On 4 April 1969, Cooley and Domingo Liotta replaced a dying man's heart with a mechanical heart inside the chest at The Texas Heart Institute in Houston as a bridge for a transplant. The man woke up and began to recover. After 64 hours, the pneumatic-powered artificial heart was removed and replaced by a donor heart. However thirty-two hours after transplantation, the man died of an acute pulmonary infection, extending to both lungs, caused by fungi, most likely due to an immunosuppressive drug complication.

The first School of Perfusion Technology was established in the US and remains one of the few accredited programs of its kind in the country. The Cardiovascular Surgery Research Laboratories were established in 1972 to advance the understanding and treatment of cardiovascular disease. The labs have collaborated with government agencies and biomedical companies to conceive, design, test and apply new treatments, techniques and devices to improve patient care.

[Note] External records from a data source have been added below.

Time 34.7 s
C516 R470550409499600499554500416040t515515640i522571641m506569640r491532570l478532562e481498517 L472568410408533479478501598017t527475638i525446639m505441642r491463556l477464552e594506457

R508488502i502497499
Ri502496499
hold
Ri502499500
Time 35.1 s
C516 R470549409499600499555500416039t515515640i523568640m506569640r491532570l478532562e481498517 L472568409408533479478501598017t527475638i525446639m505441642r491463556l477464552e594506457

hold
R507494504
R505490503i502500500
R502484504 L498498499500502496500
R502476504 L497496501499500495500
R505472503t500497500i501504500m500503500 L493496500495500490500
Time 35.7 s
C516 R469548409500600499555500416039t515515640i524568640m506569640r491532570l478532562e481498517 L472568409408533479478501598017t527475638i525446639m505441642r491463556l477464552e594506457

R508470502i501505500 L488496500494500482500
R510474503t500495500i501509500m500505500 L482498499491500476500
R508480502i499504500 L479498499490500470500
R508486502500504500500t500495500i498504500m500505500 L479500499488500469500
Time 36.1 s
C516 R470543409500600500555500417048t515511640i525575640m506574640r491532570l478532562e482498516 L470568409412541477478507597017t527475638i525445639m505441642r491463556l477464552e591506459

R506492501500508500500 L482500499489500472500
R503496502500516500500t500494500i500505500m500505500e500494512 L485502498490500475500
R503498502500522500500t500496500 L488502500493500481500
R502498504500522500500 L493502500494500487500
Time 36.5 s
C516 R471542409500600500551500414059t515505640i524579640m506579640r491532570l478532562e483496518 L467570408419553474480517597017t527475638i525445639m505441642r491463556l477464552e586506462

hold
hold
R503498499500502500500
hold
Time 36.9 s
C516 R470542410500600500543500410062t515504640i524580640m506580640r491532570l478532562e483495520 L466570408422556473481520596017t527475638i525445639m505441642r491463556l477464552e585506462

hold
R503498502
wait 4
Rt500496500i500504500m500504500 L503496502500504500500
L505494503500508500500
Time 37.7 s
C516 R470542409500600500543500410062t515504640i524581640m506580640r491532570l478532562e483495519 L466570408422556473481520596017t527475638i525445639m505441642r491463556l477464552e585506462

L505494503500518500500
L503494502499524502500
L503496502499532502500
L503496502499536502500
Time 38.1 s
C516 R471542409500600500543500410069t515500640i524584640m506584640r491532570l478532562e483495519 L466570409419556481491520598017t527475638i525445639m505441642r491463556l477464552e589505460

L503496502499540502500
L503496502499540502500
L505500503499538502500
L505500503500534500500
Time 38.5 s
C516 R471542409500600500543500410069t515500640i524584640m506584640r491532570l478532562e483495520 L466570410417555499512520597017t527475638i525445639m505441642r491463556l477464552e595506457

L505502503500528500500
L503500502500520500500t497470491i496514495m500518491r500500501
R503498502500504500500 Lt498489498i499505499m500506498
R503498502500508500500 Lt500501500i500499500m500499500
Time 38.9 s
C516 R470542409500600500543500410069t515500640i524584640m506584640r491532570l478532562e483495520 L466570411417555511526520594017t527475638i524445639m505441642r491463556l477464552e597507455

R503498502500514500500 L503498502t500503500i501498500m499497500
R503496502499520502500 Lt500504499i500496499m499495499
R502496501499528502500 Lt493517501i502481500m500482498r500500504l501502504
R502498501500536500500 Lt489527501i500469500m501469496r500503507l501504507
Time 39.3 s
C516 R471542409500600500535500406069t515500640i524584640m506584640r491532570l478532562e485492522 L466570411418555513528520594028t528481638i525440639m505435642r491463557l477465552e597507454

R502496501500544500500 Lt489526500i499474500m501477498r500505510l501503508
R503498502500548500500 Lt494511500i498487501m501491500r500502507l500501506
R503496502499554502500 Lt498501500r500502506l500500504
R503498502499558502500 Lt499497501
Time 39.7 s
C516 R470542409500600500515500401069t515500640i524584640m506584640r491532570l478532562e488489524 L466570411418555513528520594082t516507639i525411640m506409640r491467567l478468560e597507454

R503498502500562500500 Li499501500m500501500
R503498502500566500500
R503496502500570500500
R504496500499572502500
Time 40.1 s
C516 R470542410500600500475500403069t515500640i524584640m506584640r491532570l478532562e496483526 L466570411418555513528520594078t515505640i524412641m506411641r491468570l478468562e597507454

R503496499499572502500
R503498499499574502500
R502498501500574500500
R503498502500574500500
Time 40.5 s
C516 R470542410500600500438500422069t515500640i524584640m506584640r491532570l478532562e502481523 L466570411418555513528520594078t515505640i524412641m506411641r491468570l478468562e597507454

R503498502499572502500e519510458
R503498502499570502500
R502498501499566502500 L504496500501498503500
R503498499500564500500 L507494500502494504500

The first issue of the Cardiovascular Diseases: Bulletin of the Texas Heart Institute was published in 1974, now called The Texas Heart Institute Journal. Historically, The Journal was printed under the name of Cardiovascular Diseases from 1974 through 1981 (ISSN 0093-3546). The name was changed to Texas Heart Institute Journal in 1982 and was printed through 2013 (ISSN 0730-2347). In 2014, The Journal moved to online-only publication and changed to The Texas Heart Institute Journal in 2023. The Journal is indexed by Index Medicus/MEDLINE and by other indexing and abstracting services worldwide. The full archive is available at PubMed Central.

The Texas Heart Institute, led by O. H. Frazier, a heart surgeon and director of cardiovascular surgery research at The Texas Heart Institute, performed the first bridge-to-transplant procedure using a left ventricular assist device in 1978 in a 21-year-old man who developed ischemic ventricular contracture ("stone heart" syndrome) immediately. Frazier continued experimental work toward developing implantable devices to aid failing hearts.

In 2011, Frazier implanted the first successful continuous-flow total artificial heart using two second generation HeartMate II LVADs to replace a patient's failing heart.

On July 9, 2024, The Texas Heart Institute led the successful first-in-human implantation of the BiVACOR total artificial heart as part of a U.S. Food and Drug Administration early feasibility study . BiVACOR's device is a titanium-constructed biventricular rotary blood pump with a single moving part that utilizes a magnetically levitated rotor that pumps the blood and replaces both ventricles of a failing heart. The first-in-human clinical study aims to evaluate the safety and performance of the BiVACOR total artificial heart as a bridge-to-transplant solution for patients with severe biventricular heart failure or univentricular heart failure in which left ventricular assist device support is not recommended.